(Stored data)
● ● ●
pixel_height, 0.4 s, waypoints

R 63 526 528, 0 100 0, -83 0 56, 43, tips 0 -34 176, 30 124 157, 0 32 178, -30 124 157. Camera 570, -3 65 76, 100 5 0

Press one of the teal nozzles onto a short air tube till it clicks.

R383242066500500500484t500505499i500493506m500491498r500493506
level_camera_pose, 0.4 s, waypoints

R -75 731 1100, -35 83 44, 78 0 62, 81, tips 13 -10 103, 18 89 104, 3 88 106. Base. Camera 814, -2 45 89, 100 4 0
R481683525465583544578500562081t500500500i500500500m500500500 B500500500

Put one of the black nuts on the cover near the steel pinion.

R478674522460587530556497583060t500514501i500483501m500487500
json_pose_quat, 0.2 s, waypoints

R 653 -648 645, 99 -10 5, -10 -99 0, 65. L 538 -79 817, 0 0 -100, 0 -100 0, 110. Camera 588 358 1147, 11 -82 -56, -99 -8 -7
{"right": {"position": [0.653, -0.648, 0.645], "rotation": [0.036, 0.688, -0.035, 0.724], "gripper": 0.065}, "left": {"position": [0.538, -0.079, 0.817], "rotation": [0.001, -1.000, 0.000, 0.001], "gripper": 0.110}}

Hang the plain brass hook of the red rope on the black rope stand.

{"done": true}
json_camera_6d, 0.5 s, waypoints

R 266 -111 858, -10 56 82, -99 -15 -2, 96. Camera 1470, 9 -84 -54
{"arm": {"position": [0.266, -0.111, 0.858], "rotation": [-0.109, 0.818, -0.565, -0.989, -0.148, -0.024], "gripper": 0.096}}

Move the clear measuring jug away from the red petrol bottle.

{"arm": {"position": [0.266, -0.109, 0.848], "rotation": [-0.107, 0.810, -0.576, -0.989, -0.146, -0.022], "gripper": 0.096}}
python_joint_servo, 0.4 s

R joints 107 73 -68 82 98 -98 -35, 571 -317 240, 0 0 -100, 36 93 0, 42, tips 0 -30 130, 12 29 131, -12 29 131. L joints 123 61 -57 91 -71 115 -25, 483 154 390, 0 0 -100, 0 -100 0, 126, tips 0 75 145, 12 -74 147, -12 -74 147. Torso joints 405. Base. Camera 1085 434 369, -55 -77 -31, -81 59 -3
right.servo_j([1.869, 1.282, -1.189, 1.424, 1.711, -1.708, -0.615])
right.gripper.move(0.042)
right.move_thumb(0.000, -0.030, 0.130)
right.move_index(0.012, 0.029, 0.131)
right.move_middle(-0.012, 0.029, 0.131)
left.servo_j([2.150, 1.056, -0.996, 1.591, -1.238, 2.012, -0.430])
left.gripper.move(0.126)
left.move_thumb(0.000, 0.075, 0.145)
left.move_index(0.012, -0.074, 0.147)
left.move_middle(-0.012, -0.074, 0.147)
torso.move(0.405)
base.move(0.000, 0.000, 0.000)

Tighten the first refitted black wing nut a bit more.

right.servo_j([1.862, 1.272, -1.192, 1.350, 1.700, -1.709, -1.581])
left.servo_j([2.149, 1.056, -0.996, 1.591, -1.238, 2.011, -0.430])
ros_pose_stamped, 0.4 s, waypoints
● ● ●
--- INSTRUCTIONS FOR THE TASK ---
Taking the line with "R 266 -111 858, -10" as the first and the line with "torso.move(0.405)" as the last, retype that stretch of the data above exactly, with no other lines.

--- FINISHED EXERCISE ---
R 266 -111 858, -10 56 82, -99 -15 -2, 96. Camera 1470, 9 -84 -54
{"arm": {"position": [0.266, -0.111, 0.858], "rotation": [-0.109, 0.818, -0.565, -0.989, -0.148, -0.024], "gripper": 0.096}}

Move the clear measuring jug away from the red petrol bottle.

{"arm": {"position": [0.266, -0.109, 0.848], "rotation": [-0.107, 0.810, -0.576, -0.989, -0.146, -0.022], "gripper": 0.096}}
python_joint_servo, 0.4 s

R joints 107 73 -68 82 98 -98 -35, 571 -317 240, 0 0 -100, 36 93 0, 42, tips 0 -30 130, 12 29 131, -12 29 131. L joints 123 61 -57 91 -71 115 -25, 483 154 390, 0 0 -100, 0 -100 0, 126, tips 0 75 145, 12 -74 147, -12 -74 147. Torso joints 405. Base. Camera 1085 434 369, -55 -77 -31, -81 59 -3
right.servo_j([1.869, 1.282, -1.189, 1.424, 1.711, -1.708, -0.615])
right.gripper.move(0.042)
right.move_thumb(0.000, -0.030, 0.130)
right.move_index(0.012, 0.029, 0.131)
right.move_middle(-0.012, 0.029, 0.131)
left.servo_j([2.150, 1.056, -0.996, 1.591, -1.238, 2.012, -0.430])
left.gripper.move(0.126)
left.move_thumb(0.000, 0.075, 0.145)
left.move_index(0.012, -0.074, 0.147)
left.move_middle(-0.012, -0.074, 0.147)
torso.move(0.405)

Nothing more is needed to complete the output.